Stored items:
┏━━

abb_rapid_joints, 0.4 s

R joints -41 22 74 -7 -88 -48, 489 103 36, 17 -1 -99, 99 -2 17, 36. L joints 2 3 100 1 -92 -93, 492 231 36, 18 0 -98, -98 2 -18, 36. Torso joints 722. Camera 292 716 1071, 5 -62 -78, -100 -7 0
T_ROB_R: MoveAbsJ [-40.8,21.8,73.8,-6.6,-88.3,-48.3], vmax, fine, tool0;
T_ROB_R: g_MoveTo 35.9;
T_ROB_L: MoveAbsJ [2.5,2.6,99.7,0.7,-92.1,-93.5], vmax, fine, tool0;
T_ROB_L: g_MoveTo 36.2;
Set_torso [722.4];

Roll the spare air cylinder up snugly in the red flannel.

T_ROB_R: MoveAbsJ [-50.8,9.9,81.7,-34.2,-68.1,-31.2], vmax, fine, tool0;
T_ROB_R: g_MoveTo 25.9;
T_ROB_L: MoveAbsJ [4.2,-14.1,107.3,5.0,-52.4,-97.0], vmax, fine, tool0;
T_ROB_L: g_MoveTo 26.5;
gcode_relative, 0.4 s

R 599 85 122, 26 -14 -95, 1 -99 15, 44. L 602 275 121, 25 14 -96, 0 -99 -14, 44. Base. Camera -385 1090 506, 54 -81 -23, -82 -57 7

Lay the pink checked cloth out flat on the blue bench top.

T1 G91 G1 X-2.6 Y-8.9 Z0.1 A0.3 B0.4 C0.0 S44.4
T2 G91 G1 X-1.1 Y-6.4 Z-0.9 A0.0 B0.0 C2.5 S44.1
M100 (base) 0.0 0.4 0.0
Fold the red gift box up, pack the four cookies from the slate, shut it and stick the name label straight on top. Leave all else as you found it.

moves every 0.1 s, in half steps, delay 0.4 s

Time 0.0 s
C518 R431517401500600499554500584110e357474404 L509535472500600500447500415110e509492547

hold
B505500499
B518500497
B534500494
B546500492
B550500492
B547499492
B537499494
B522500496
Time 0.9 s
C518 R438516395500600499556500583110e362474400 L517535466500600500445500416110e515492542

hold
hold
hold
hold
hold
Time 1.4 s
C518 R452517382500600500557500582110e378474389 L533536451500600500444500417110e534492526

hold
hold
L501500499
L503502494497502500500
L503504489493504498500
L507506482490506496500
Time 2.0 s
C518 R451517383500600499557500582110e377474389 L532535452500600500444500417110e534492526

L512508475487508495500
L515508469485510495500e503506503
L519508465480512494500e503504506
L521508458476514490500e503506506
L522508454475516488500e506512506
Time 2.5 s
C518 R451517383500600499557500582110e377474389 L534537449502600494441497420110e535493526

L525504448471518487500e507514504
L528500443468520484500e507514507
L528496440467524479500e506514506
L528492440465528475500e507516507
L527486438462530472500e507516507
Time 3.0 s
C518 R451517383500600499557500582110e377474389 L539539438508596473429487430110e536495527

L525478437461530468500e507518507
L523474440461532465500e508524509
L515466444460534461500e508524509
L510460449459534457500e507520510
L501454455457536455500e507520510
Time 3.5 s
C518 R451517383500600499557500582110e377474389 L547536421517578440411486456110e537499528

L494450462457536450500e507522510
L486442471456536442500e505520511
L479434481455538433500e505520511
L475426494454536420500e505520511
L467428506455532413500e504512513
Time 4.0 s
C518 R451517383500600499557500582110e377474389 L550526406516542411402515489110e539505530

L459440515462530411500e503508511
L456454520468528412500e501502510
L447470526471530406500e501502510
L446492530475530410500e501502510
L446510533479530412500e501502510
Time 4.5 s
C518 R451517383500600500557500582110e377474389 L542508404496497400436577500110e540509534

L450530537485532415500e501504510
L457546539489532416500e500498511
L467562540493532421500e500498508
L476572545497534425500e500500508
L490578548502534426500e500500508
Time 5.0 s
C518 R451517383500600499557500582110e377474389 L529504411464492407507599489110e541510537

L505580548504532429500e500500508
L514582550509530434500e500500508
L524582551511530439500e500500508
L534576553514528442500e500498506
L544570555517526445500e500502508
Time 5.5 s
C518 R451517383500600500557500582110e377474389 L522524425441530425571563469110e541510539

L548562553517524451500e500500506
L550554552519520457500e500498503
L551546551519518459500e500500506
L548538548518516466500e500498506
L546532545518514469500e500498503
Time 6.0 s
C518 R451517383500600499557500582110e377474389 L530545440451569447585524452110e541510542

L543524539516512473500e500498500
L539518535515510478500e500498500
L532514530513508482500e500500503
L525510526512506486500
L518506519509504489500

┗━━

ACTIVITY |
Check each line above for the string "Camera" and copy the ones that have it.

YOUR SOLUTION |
R joints -41 22 74 -7 -88 -48, 489 103 36, 17 -1 -99, 99 -2 17, 36. L joints 2 3 100 1 -92 -93, 492 231 36, 18 0 -98, -98 2 -18, 36. Torso joints 722. Camera 292 716 1071, 5 -62 -78, -100 -7 0
R 599 85 122, 26 -14 -95, 1 -99 15, 44. L 602 275 121, 25 14 -96, 0 -99 -14, 44. Base. Camera -385 1090 506, 54 -81 -23, -82 -57 7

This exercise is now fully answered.